When I first saw Jo Strømgren’s Sunday Again a few years ago, I came away with more of the humorous moments he intersperses throughout the work. They’re still there, but on this second viewing it’s the discord that hangs with me. I was struck by the brutality of the male/female interaction—Strømgren’s programme note mentions some focus on couples facing their incompatibilities, but it’s small preparation for the intensity we see onstage. Hulking Jason Kittelberger dwarfs Acacia Schachte, whose character, for the most part, seems conciliatory to Kittelberger’s impatient bullying, though she does, on occasion, send him reeling, too.
I was eager to see another work from Jacopo Godani after being bowled over by his Symptoms of Development, also performed by Cedar Lake a few years back. UNIT IN REACTION, however, is a very different animal. While the sections of Symptoms are varied, UNIT is much more homogeneous. Stark lighting scenarios by Godani create a grim environment. The characters are strong yet tortured—gnarled hands and hyperextended rib cages suggest they’re under duress of some kind, yet the arcing limbs move with a power that connotes fighting back rather than defensive flailing. It’s a driving, enervating piece for the audience—one can only imagine it’s doubly so for the performers as they spend most of the work engaged in battle against formidable forces.
The evening’s highlight was Alexander Ekman’s Hubbub. This wry ballet is a meta-dance, a dance about dancing—at least that’s what it initially appears to be. We see dancers on stage, preparing themselves to be seen by arranging small tables, applying makeup and taking positions just in time for specific phrases in the music. We see rehearsal scenes, dancers muttering and practising, and then, on someone’s “hup!”, they launch into a series of fast steps and gestures, after which they resume their assessing and practising. Later, the house lights come up and everyone breaks character, dancers fall together into small groups to chat, with some even leaving the stage to lie down in the aisles, groaning with exhaustion and resting. This meta-dance approach is effected with humour, and while it is something that’s been done before, it sets up Ekman to add an unexpected layer on top, one that takes a dig at so-called dance academicians who are less interested in analysis than they are in self aggrandisement.

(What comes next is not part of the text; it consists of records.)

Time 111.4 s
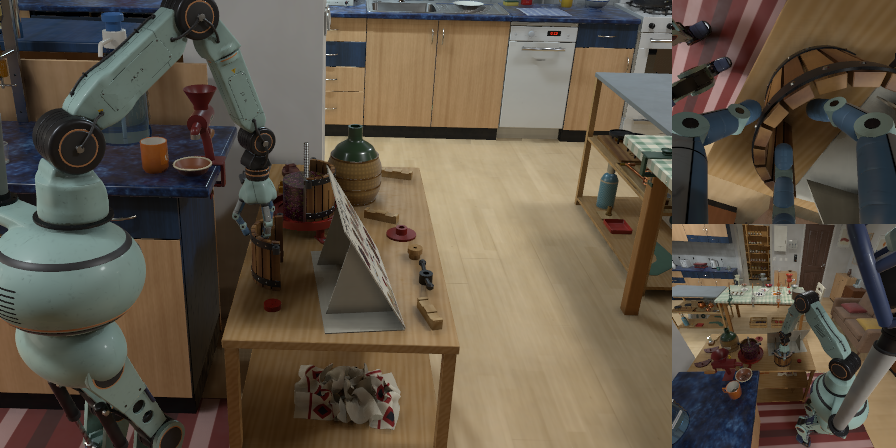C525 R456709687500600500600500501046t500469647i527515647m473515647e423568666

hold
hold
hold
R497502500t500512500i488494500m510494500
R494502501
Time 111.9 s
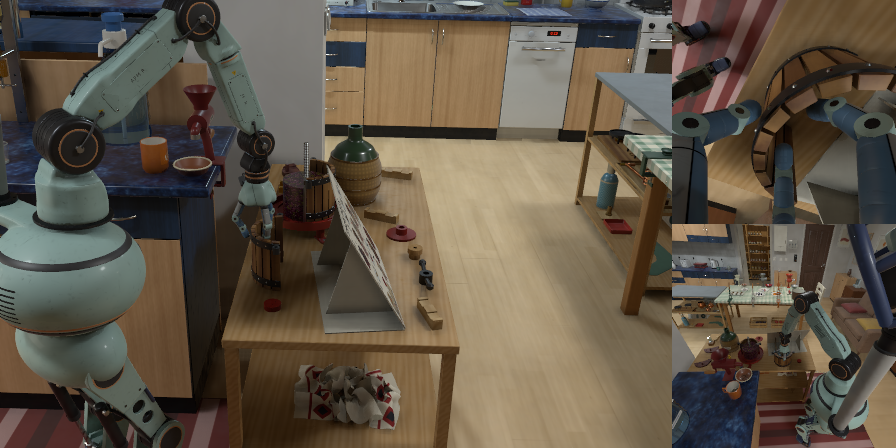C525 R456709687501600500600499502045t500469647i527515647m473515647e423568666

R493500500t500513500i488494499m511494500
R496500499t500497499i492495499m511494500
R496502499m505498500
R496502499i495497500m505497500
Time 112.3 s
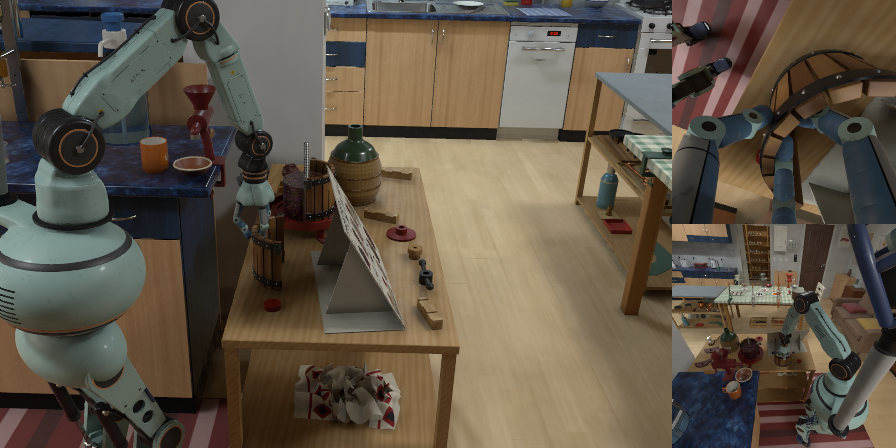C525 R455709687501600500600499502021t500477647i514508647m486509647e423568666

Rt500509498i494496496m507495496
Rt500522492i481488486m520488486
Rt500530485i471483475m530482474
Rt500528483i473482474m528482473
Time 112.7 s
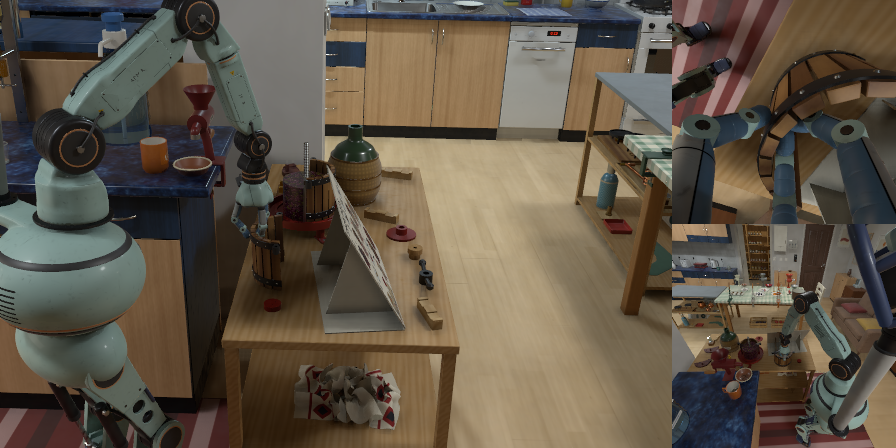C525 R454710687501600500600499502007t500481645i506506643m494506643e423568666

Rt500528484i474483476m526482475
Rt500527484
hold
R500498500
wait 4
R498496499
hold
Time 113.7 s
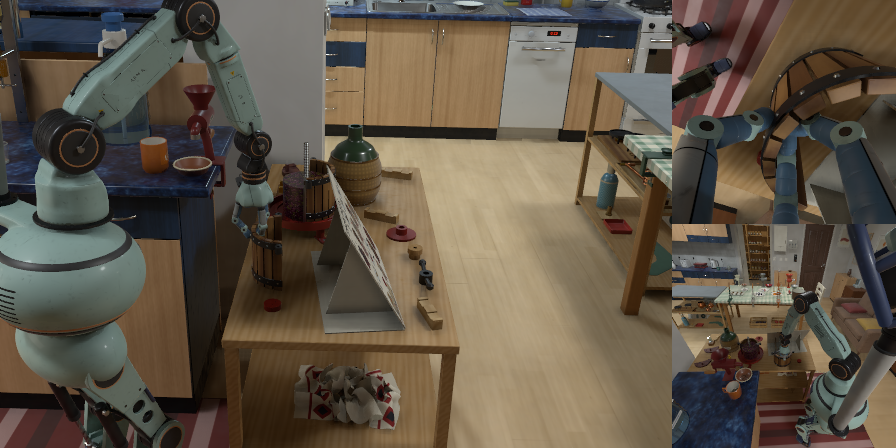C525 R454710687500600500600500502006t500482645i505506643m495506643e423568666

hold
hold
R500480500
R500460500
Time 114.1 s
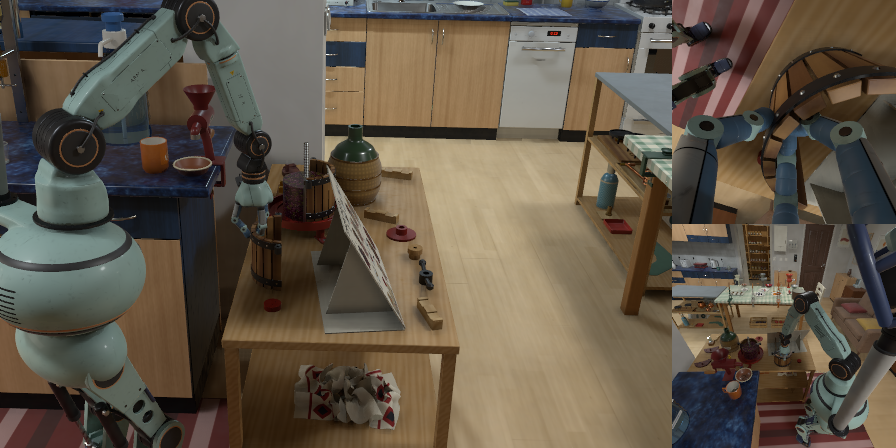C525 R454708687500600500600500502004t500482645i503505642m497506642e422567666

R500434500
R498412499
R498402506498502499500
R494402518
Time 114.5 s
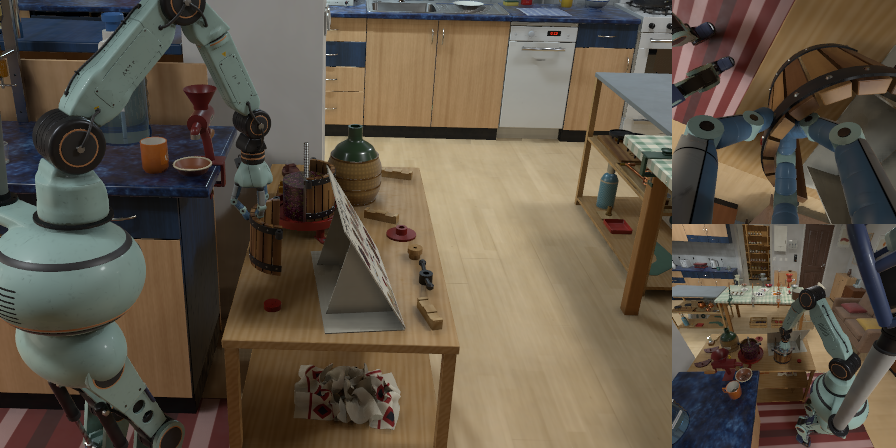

As the lights first come up, this layer of Ekman’s concept is manifested by a typewriter, which hangs high up in the space, suspended by what looks like a long scroll of paper descending from the flies. Then comes the sound of someone pecking at this typewriter, and a low, distorted voice repeating, “hubbub”. It’s a bit puzzling at first, but once we hear the pompous narrator describing the events onstage, and expounding on dance in general, we understand the “hubbub” to be a warning that these verbal treatises are rubbish. The emptiness of the narrator’s words is well disguised: his diction is impressive, his sentences are well crafted and he speaks with confidence. What gives him away is that he speaks too quickly, challenging the listener to keep up with his supposed brilliance, and there is a self-importance that paints his remarks not as educational but as egotistical. He cautions that experienced dance audiences might grasp some things but novice watchers of dance might be fooled by a particular theatrical illusion. “Do not be fooled!” he admonishes more than once. There is no generosity in his sharing of knowledge, just a need to appear more knowledgeable than his audience.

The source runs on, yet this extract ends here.